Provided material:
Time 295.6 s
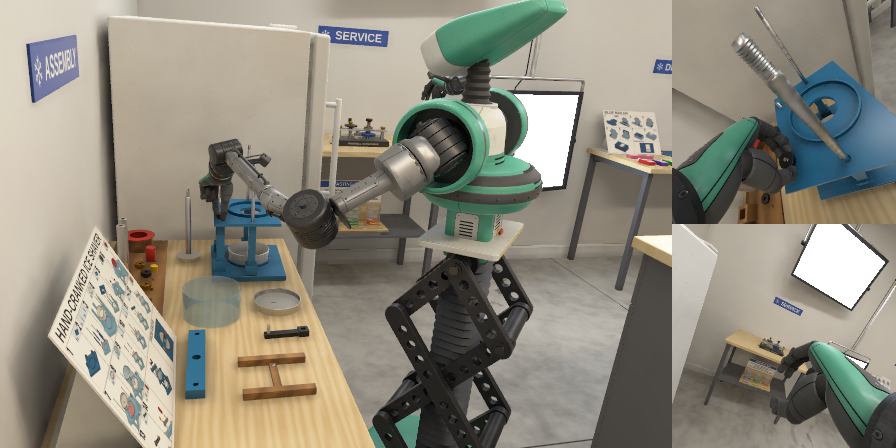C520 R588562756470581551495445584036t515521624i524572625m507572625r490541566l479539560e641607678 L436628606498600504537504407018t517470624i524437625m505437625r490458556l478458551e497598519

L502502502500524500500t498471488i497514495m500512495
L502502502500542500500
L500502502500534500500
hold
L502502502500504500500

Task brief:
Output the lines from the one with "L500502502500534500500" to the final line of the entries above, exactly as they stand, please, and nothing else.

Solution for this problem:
L500502502500534500500
hold
L502502502500504500500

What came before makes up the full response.